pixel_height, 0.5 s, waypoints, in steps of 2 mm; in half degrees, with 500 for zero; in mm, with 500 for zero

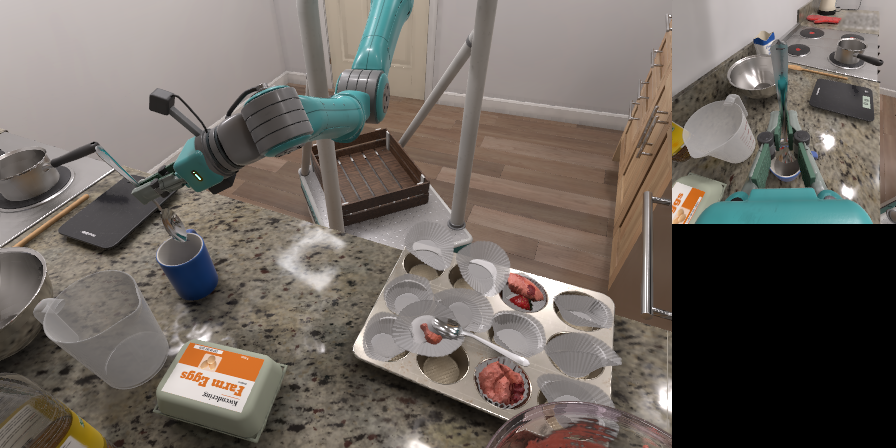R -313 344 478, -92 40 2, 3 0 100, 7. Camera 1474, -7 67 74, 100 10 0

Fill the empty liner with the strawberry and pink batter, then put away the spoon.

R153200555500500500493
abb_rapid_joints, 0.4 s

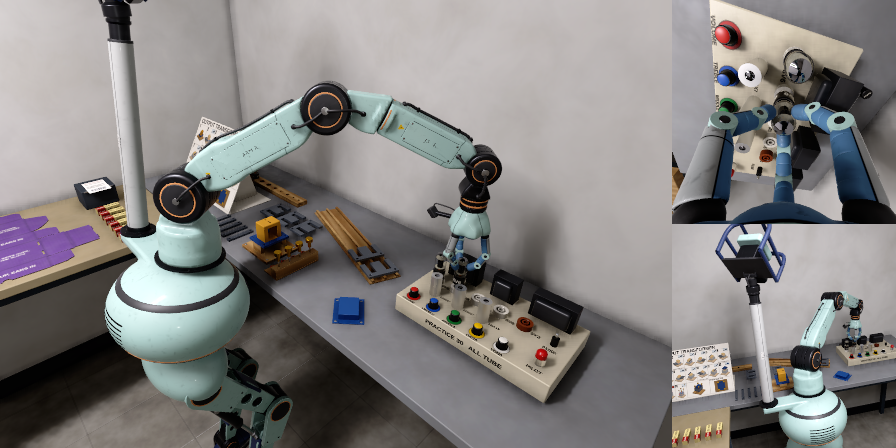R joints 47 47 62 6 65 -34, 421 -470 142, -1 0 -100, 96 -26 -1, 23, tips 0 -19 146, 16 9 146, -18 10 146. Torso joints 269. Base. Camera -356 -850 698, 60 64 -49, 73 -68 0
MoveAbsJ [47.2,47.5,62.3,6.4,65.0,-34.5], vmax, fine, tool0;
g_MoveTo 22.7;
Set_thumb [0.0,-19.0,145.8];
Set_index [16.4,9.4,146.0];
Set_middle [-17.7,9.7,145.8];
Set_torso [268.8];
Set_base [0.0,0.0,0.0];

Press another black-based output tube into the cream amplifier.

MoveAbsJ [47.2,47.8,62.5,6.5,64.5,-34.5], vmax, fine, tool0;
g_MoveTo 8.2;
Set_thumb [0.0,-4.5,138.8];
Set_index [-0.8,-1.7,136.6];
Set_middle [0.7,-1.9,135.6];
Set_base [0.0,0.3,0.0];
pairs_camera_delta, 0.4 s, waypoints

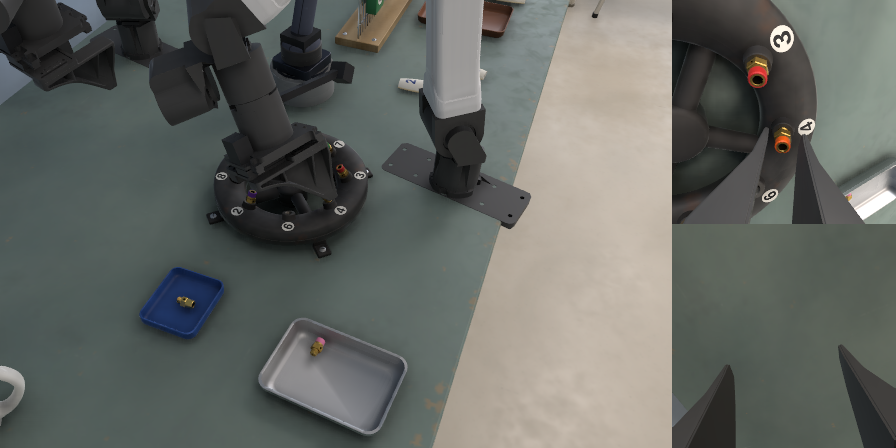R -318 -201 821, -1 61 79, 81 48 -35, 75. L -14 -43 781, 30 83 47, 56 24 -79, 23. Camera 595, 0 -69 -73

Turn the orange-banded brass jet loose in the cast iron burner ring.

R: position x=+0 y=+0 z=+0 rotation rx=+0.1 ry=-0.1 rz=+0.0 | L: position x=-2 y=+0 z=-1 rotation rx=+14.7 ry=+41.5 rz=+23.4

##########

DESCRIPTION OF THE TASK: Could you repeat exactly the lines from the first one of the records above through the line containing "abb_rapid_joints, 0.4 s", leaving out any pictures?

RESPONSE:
pixel_height, 0.5 s, waypoints, in steps of 2 mm; in half degrees, with 500 for zero; in mm, with 500 for zero

R -313 344 478, -92 40 2, 3 0 100, 7. Camera 1474, -7 67 74, 100 10 0

Fill the empty liner with the strawberry and pink batter, then put away the spoon.

R153200555500500500493
abb_rapid_joints, 0.4 s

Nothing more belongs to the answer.